Item
5.07 Submission of Matters to a Vote of Security Holders.
On June 30, 2020, Vislink Technologies,
Inc. (the “Company”) held its Annual Meeting of Stockholders (the “Annual Meeting”) exclusively by means
of remote communication. As described in the Company’s Definitive Proxy Statement filed with the U.S. Securities
and Exchange Commission on March 30, 2020, the Company’s stockholders voted on three (3) matters: (i) to elect six (6) members
of the Company’s Board of Directors (the “Board”), each to serve until the next Annual Meeting of Stockholders
and until their successors are elected and qualified or until their earlier resignation or removal; (ii) to consider and vote
on a proposal to ratify the Board’s selection of Marcum LLP as the Company’s independent registered public accountants
for the fiscal year ending December 31, 2020; and (iii) to approve an amendment to the Company’s Certificate of Incorporation,
as amended (the “Certificate of Incorporation”), to effect a reverse stock split of all of the outstanding shares
of the Company’s common stock, par value $0.00001 per share (the “Common Stock”), at a specific ratio within
a range from one-for-five to one-for-fifty, and to grant authorization to the Board to determine, in its sole discretion, the
specific ratio and timing of the reverse stock split any time before September 21, 2020 (the “Reverse Split”).

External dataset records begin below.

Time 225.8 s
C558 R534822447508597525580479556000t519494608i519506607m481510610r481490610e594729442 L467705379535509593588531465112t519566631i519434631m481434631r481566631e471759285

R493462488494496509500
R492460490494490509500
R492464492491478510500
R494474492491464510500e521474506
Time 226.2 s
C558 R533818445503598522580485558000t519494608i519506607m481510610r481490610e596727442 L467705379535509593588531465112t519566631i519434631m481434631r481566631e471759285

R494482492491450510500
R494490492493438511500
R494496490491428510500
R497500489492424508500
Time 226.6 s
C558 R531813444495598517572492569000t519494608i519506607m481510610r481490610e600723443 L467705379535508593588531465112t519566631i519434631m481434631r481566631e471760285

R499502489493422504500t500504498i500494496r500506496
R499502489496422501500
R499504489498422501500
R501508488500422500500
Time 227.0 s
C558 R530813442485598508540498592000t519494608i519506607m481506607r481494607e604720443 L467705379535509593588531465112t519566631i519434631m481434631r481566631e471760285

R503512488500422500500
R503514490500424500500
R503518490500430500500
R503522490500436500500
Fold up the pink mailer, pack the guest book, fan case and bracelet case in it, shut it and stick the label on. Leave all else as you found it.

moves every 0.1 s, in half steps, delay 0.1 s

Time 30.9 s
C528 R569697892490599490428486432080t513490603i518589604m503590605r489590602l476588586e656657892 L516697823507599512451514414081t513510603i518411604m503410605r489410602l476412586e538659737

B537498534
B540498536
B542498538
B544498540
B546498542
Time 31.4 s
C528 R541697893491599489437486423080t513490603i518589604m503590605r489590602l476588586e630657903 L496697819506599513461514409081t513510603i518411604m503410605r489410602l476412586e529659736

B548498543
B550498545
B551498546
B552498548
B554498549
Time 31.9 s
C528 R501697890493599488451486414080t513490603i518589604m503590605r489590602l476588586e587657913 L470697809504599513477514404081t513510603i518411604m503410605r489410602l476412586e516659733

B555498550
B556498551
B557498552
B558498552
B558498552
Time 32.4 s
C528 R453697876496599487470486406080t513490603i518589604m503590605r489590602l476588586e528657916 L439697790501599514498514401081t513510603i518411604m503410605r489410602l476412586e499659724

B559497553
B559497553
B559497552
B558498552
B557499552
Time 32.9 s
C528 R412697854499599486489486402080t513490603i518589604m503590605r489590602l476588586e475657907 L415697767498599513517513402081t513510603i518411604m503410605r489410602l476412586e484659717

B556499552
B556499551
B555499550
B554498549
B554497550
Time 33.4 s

At the Annual Meeting, stockholders representing
36,785,353 shares of Common Stock, or approximately 69.22% of the 53,141,462 shares of Common Stock outstanding as of February
20, 2020, the record date for the Annual Meeting, were present in person or by proxy, constituting a quorum for purposes of the
Annual Meeting.
Proxies for the Annual Meeting were solicited
pursuant to Section 14(a) of the Securities Exchange Act of 1934, as amended, and there was no solicitation in opposition to management’s
nominees for directors.
Proposal 1-All nominees for directors
named in the Definitive Proxy Statement and listed below were elected by at least a plurality. The term of office for each
director will be until the next Annual Meeting of Stockholders and until their successors are elected and qualified or until their
earlier resignation or removal.
The
final results of the election of directors were as follows:
Name
|
|
For
|
|
Withheld
|
|
Broker
Non-Votes
|
Carleton
M. Miller
|
|
25,637,622
|
|
1,507,626
|
|
9,640,105
|
Susan
Swenson
|
|
25,308,631
|
|
1,836,617
|
|
9,640,105
|
General
James T. Conway
|
|
25,536,447
|
|
1,608,801
|
|
9,640,105
|
Jude
T. Panetta
|
|
25,295,931
|
|
1,849,317
|
|
9,640,105
|
Ralph
Faison
|
|
25,526,509
|
|
1,618,739
|
|
9,640,105
|
Brian
K. Krolicki
|
|
25,423,362
|
|
1,721,886
|
|
9,640,105
|
Proposal
2-The Company’s stockholders ratified the appointment of Marcum LLP as the Company’s independent registered public
accountants for the fiscal year ending December 31, 2020 by a vote of 34,108,298 shares for, 2,070,314 shares against and 606,741
shares abstaining. There were no broker non-votes.
Proposal
3-The Company’s stockholders approved an amendment to the Certificate of Incorporation to effect the Reverse Split by
a vote of 27,058,850 shares for, 9,526,377 shares against and 200,126 shares abstaining. There were no broker non-votes.